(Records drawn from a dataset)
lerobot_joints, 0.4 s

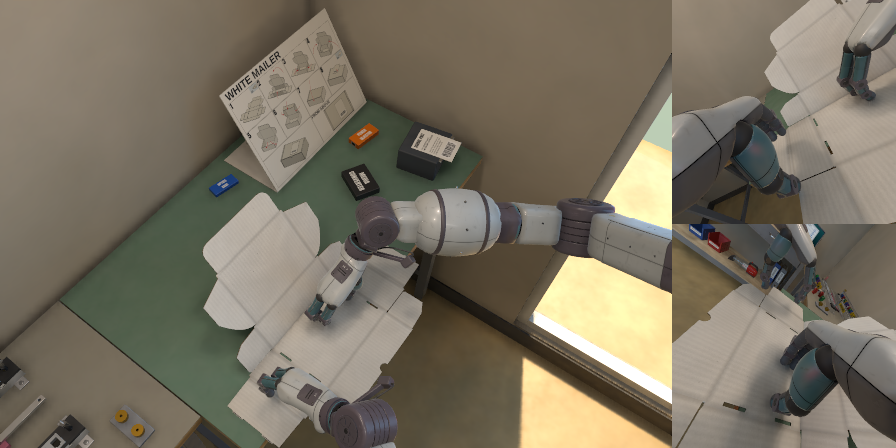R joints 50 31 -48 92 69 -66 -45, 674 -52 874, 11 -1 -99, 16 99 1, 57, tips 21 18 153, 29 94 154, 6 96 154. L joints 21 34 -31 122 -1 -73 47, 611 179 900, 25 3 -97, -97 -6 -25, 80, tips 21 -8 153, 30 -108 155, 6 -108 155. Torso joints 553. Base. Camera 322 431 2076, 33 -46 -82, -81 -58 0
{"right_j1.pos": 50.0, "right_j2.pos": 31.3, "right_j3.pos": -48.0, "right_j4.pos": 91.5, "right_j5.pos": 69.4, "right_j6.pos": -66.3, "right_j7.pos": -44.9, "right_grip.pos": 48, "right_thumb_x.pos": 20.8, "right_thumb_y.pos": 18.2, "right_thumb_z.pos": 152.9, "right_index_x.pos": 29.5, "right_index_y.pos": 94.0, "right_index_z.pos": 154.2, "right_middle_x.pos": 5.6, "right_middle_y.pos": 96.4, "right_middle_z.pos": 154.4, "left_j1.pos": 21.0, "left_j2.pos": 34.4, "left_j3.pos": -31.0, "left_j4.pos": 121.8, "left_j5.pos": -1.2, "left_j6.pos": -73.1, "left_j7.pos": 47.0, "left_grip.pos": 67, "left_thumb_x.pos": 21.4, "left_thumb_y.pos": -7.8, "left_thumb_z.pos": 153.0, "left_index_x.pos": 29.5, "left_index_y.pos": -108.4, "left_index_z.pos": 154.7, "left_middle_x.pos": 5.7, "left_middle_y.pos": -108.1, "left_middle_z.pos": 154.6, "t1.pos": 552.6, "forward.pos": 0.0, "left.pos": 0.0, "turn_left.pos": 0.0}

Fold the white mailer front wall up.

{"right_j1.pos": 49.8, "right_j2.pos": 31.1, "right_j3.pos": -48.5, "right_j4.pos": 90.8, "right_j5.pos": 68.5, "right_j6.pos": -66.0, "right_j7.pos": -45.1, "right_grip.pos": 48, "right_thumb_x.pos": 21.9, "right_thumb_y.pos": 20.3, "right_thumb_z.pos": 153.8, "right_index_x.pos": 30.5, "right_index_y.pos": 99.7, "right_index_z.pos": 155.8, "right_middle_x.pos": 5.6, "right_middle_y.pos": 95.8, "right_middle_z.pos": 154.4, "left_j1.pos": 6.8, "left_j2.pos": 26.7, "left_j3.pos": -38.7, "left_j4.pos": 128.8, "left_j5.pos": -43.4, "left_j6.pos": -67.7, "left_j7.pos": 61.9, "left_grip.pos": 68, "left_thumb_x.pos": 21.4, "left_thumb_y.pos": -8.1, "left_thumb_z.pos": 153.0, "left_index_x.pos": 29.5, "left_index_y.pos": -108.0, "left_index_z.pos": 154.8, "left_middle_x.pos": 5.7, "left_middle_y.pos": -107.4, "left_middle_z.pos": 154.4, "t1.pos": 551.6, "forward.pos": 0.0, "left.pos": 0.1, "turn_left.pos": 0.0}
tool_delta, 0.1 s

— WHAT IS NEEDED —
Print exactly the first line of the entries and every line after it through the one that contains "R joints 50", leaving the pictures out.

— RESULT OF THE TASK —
lerobot_joints, 0.4 s

R joints 50 31 -48 92 69 -66 -45, 674 -52 874, 11 -1 -99, 16 99 1, 57, tips 21 18 153, 29 94 154, 6 96 154. L joints 21 34 -31 122 -1 -73 47, 611 179 900, 25 3 -97, -97 -6 -25, 80, tips 21 -8 153, 30 -108 155, 6 -108 155. Torso joints 553. Base. Camera 322 431 2076, 33 -46 -82, -81 -58 0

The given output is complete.